Looking for practical CLI usage? See the CLI reference for command examples and workflows.
Overview¶
Winnow uses Hydra for flexible, hierarchical configuration management. This enables:
- Composable configs: Build configurations from multiple YAML files
- Flexibility: Override any parameter via command line or config files
- Reproducibility: Full configuration is automatically logged
Quick start¶
Winnow works out of the box with sensible defaults:
Configuration files¶
Winnow's configuration files are organised in the configs/ directory:
configs/
├── residues.yaml # Amino acid masses, modifications
├── data_loader/ # Dataset format loaders
│ ├── instanovo.yaml
│ ├── mztab.yaml
│ ├── pointnovo.yaml
│ └── winnow.yaml
├── fdr_method/ # FDR control methods
│ ├── nonparametric.yaml
│ └── database_grounded.yaml
├── train.yaml # Main training config
├── calibrator.yaml # Model architecture and features
└── predict.yaml # Main prediction config
Overriding configuration¶
All configuration parameters have default values defined in YAML files.
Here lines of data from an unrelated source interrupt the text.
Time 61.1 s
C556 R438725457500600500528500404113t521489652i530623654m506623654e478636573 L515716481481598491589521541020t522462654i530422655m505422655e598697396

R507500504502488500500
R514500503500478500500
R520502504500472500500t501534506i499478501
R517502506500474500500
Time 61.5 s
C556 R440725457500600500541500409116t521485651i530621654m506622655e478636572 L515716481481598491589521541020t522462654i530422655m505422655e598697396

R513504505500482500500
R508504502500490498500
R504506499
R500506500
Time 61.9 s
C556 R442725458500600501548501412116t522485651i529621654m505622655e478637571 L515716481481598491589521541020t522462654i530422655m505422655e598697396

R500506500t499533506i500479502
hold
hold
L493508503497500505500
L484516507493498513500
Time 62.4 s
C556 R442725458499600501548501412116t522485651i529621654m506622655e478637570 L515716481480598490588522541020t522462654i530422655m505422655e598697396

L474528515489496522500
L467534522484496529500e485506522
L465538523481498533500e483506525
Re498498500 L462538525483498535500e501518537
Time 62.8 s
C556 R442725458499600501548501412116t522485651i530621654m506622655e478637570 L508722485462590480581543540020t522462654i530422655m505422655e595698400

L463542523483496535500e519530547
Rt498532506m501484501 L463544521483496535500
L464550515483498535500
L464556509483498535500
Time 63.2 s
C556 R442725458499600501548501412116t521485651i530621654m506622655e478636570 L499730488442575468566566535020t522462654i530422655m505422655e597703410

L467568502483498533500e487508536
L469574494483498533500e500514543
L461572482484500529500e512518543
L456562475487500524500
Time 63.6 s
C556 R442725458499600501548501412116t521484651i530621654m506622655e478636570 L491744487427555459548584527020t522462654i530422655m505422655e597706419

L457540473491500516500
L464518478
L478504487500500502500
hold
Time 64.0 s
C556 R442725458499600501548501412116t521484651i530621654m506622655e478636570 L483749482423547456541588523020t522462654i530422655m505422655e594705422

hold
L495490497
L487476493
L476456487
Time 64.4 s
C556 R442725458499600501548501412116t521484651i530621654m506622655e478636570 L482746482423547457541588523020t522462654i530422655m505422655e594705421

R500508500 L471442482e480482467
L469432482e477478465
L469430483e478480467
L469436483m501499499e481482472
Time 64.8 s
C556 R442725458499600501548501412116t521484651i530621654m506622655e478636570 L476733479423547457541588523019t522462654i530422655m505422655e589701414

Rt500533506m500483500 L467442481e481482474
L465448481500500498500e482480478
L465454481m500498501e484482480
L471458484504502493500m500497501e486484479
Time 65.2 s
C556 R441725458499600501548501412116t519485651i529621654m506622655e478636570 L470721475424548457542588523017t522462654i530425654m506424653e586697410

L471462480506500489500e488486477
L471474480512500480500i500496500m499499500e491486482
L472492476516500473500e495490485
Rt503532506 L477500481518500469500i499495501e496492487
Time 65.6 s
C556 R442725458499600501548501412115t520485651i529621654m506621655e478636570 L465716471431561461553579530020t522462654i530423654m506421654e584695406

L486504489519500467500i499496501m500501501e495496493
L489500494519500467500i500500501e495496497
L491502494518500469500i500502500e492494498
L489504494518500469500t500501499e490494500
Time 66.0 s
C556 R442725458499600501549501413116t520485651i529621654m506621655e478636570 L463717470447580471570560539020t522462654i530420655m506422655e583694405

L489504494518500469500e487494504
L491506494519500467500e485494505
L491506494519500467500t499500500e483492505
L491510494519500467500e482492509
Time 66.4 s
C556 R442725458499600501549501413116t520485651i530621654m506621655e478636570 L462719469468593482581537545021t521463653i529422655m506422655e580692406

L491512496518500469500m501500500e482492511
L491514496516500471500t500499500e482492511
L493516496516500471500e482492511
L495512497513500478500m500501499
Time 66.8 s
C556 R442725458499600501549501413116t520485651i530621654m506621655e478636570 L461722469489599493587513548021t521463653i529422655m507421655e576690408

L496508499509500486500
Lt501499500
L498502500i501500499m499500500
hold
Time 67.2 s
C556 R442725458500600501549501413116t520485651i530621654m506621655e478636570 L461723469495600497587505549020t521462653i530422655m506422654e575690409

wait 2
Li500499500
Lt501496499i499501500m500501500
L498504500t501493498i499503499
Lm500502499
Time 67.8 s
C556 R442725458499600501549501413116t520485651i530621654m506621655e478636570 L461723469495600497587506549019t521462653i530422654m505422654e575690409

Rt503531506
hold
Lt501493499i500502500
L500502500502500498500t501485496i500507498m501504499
You can override any parameter from the command line.
Command-line overrides¶
Override any parameter from the command line:
# Override dataset paths
winnow train dataset.spectrum_path_or_directory=data/my_spectra.parquet dataset.predictions_path=data/my_preds.csv
# Change data loader
winnow train data_loader=mztab
# Change output directory
winnow train model_output_dir=models/my_model
# Change multiple parameters
winnow predict data_loader=mztab fdr_control.fdr_threshold=0.01 fdr_method=database_grounded
Nested parameters¶
Access nested configuration values using dot notation:
# Change calibrator seed
winnow train calibrator.seed=123
# Change MLP hidden layer sizes
winnow train calibrator.hidden_layer_sizes=[100,50,25]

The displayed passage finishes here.